How to Quickly Remove Similar Strings?


Right now, I have a dataset of around 70,000 tweets and I'm trying to remove tweets that are overly similar. I have decided to use a Levenshtein ratio of greater than 0.9 as a threshold for tweets that are too similar. However, my current code is essentially comparing every tweet to every other tweet, giving me O(N^2), which is painfully slow. It takes over 12 hours to run, which is just too much. I tried parallelizing it, which is what I'm running right now, but I don't know if that will speed it up to an acceptable degree.

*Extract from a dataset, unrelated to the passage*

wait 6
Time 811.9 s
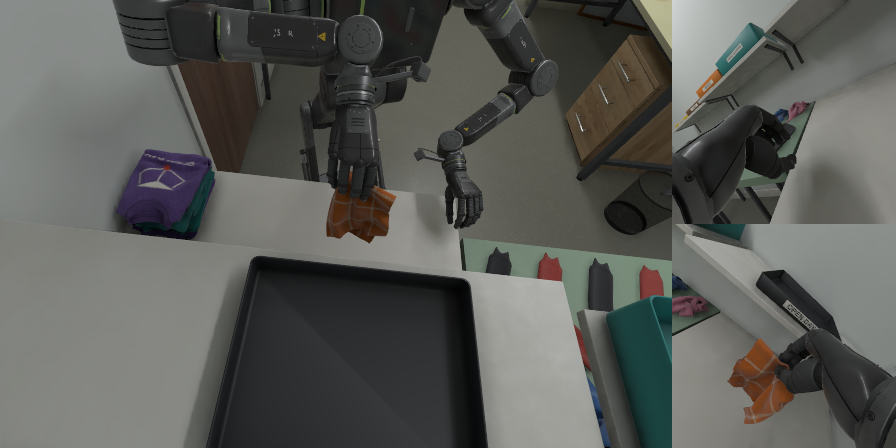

Is there some way I can accomplish this in O(N)?

import json
import multiprocessing as mp
from pathlib import Path

import Levenshtein

def check_ratio(similar_removed, try_tweet):
    for tweet in similar_removed:
        if Levenshtein.ratio(try_tweet, tweet[1]) > 0.9:
            return 1
    return 0

def main():
    path = Path('C:/Data/Python/JobLoss')
    orig_data = []
    with open(path / 'Processed.json') as f:
        data = json.load(f)
        for tweet in data:
            orig_data.append(tweet[2])
    pool = mp.Pool(mp.cpu_count())
    similar_removed = []
    similar_removed.append((0, orig_data[0]))
    for i in range(1, len(orig_data)):
        print('%s / %s' % (i, len(orig_data)))
        too_similar = 0
        try_tweet = orig_data[i]
        too_similar = pool.apply(check_ratio, args=(similar_removed, try_tweet))
        if not too_similar:
            similar_removed.append((i, try_tweet))
    pool.close()
    final = [data[ind[0]] for ind in similar_removed]
    with open(path / 'ProcessedSimilarRemoved.json', 'w') as f:
            json.dump(final, f)

if __name__ == '__main__':
    main()

Solution

  • I ended up using a method described in the top answer to this question, which uses LSH for sublinear time queries, giving an overall complexity of sub quadratic; fast enough for my needs. Essentially you turn each tweet into a set with k-shingling, then use min hash lsh for a quick way to bucket similar sets together. Then, instead of comparing each tweet to every other tweet, you only need to look in its bucket for matches, making this method considerably faster than using the Levenshtein ratio on all pairs.